[EM] Associated Student Government at Northwestern University uses Schulze Method
Kristofer Munsterhjelm
km_elmet at lavabit.com
Sun Apr 21 01:16:08 PDT 2013
On 04/20/2013 10:32 PM, rbj at audioimagination.com wrote:
>
> From: "Kevin Venzke" <stepjak at yahoo.fr>
>
> > It's true that *with the ballots as cast* any Condorcet-compliant
> method would have
> > worked identically.
>
> including no specific Condorcet method, since there was a CW.
>
> > What you don't know until you try it, is whether voters would
> > actually cast those ballots, given the incentives created by the method.
>
> well, when at first i (mistakenly) thought that there were only 3
> candidates (or candidate tickets, in this case), i could not see how
> there would be any different outcome at all because, even if there was a
> cycle, it would be a cycle with 3 in the Smith set.
I think his point was that the criterion compliances of the method might
induce certain behavior that would not be in place with another method.

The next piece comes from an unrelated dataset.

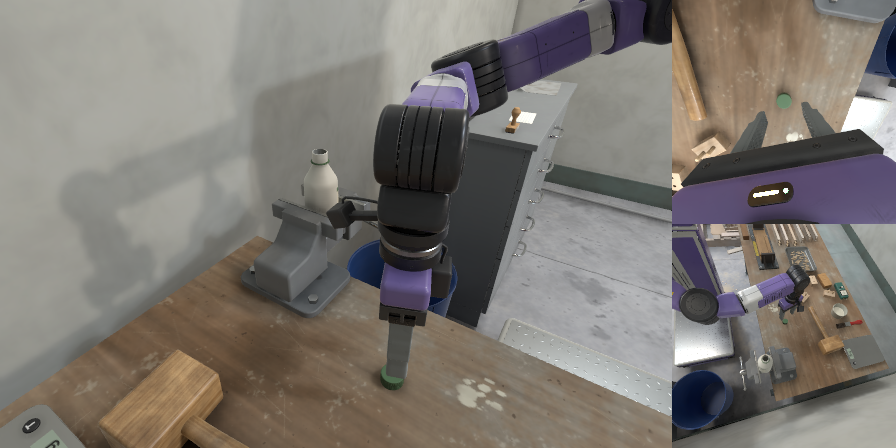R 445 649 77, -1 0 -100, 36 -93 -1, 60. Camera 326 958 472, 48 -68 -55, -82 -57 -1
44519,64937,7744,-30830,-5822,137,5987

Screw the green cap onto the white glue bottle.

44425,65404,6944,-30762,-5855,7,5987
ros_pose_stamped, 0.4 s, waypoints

As a very drastic example, consider a Condorcet election where the CW is
also the Plurality winner *given those ballots*. Strictly, one could
argue that Plurality would have sufficed and would have produced the
same winner - but the significant vote-splitting problems of Plurality
might have led to a lesser-of-two-evils thinking and so the winner would
have changed under the ballots that the voters would have submitted in
Plurality.
On the other hand, one could also argue that there's too little
difference between various Condorcet methods for this to happen. That
is, the overwhelming majority of Condorcet elections in practice end
with a CW, so the difference between Schulze and Copeland (or
Borda-elimination) is so small one should just pick whichever the
electorate will accept.
I don't know whether that is true or not - one would have to gather
evidence to say either way - but in the absence of such, I prefer
advanced Condorcet methods just to be on the safe side (or if the
electorate learns to make use of the safety provided by them, they can
comparably speaking be more expressive before being limited by the
method). But if the voters absolutely won't accept the advanced methods,
simple ones are better than Plurality.